Organic dyes and ions selective adsorption and separation from aqueous solution using novel synthetic cross-linked-polydopamine/polyaniline nanoparticles

Abstract

Mussel-inspired polydopamine nanoparticles were cross-linked using a unique water-in-water emulsion method (CPDA). Afterward, CPDA was modified with polyaniline (CPDA@PANI) in an HCl solution to enhance CPDA's adsorption capabilities. The adsorption process of two water-soluble dyes (anionic dye: methyl orange (MO) and cationic dye (methylene blue (MB)) and three ions (anions such as \(\left( {{\text{SO}}_{4} } \right)^{2 - }\), \(\left( {{\text{NO}}_{3} } \right)^{ - }\) and Sn²⁺ as cation) was studied in depth. The pH of solution, temperature, and contact time are affected when determining the quality and ion adsorption of organic dye.

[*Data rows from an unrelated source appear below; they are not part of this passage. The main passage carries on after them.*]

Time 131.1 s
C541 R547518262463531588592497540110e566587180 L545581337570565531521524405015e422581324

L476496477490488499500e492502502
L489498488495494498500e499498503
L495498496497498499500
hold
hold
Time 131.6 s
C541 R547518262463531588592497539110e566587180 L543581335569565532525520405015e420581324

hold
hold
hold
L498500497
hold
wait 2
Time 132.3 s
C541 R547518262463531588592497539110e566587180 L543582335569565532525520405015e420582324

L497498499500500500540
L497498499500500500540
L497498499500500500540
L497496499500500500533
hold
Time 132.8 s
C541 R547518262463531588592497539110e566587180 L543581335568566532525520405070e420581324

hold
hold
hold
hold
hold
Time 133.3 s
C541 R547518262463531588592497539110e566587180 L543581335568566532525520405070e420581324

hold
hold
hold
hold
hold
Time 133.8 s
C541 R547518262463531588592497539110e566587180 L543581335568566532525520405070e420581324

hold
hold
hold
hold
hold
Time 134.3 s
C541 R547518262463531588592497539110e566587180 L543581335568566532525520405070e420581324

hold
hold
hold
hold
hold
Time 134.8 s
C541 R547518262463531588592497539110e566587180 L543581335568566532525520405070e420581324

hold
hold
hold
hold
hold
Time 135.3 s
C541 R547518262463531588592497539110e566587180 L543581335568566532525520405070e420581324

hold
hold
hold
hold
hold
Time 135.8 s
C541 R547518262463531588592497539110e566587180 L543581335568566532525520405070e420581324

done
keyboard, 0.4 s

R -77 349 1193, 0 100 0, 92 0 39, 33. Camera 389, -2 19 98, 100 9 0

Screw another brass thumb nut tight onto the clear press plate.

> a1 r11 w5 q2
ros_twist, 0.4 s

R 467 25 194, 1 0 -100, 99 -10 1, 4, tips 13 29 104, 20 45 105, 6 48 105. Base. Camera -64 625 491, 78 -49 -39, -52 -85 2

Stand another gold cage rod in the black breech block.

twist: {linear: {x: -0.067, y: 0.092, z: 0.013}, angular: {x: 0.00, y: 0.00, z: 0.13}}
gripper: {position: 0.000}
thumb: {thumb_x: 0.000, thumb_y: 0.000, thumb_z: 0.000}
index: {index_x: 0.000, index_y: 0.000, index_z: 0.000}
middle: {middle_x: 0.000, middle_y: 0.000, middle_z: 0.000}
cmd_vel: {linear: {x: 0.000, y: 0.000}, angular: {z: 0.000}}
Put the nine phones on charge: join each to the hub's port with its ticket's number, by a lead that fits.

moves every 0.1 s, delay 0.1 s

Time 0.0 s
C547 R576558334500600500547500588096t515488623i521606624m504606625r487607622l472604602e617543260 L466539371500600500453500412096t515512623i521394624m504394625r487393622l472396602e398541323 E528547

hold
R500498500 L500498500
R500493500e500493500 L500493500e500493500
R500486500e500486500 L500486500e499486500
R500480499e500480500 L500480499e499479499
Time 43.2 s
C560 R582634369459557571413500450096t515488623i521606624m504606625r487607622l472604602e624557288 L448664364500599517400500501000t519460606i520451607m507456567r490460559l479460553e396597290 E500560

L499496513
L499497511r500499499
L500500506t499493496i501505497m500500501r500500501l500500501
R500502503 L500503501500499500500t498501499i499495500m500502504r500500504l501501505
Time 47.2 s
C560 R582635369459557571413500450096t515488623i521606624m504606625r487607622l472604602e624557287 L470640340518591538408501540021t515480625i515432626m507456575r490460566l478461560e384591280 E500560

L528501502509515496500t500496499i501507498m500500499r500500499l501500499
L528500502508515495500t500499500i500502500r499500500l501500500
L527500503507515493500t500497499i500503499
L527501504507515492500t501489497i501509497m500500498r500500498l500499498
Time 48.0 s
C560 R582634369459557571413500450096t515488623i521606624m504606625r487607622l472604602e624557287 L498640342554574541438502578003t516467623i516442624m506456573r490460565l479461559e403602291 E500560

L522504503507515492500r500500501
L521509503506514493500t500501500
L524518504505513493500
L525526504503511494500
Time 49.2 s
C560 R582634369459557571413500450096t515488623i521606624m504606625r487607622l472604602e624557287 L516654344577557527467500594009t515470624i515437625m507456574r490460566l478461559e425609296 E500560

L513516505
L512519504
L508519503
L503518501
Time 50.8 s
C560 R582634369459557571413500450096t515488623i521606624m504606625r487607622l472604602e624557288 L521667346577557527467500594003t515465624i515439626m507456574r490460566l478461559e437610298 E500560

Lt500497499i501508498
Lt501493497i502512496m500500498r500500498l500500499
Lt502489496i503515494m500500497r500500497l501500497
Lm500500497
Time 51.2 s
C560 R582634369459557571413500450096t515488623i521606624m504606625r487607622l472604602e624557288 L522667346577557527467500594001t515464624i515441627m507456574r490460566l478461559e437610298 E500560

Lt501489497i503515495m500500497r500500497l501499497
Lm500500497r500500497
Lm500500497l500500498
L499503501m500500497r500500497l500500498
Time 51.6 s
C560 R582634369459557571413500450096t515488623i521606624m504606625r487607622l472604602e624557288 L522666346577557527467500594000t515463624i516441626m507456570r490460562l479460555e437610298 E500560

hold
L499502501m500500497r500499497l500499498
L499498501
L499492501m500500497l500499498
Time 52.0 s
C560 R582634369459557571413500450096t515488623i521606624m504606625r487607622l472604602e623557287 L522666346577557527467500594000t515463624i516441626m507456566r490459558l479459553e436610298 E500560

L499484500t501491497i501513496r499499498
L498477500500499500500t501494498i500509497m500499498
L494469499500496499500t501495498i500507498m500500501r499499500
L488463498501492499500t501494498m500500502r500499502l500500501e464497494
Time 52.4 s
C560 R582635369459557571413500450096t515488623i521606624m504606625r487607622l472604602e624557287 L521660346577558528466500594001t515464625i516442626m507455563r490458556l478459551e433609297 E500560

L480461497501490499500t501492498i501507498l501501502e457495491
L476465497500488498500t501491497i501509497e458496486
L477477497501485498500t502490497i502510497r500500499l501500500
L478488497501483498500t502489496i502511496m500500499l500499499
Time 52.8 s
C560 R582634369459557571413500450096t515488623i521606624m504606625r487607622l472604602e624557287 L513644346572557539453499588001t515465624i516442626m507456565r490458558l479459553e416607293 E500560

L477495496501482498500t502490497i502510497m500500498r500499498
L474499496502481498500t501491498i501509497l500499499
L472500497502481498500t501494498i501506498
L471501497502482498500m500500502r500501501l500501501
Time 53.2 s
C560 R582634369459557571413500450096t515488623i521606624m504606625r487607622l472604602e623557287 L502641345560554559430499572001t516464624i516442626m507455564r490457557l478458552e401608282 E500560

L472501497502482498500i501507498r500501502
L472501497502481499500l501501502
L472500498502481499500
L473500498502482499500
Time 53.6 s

Pseud-first- and pseudo-second-order kinetic models were employed to suit the adsorption kinetics. The adsorption kinetic model was determined using four isothermal adsorption models: Temkin, Freundlich, Dubnin–Radushkevich, and Harkins–Jura. Regarding MO, MB, and ionic compounds, the nanoparticles' specific adsorption capacity is relatively high. The adsorption kinetics process followed the pseudo-second-order kinetics model, although the Temkin isotherm model worked better for tracking adsorption behavior than other isotherm models. Additionally, the findings demonstrated that the CPDA@PANI had a highly effective adsorption capacity of 114.4 mg g⁻¹ with a dye removal efficiency of 95.4% in an acidic medium. Also, desorption experiments were conducted using NaOH solutions at various concentrations (0.01–0.13 M), with 0.13 M NaOH achieving the maximum MO desorption efficiency (~ 84.9%). One can, therefore, conclude that CPDA@PANI nanoparticles may be a highly effective adsorbent for some anionic contaminants.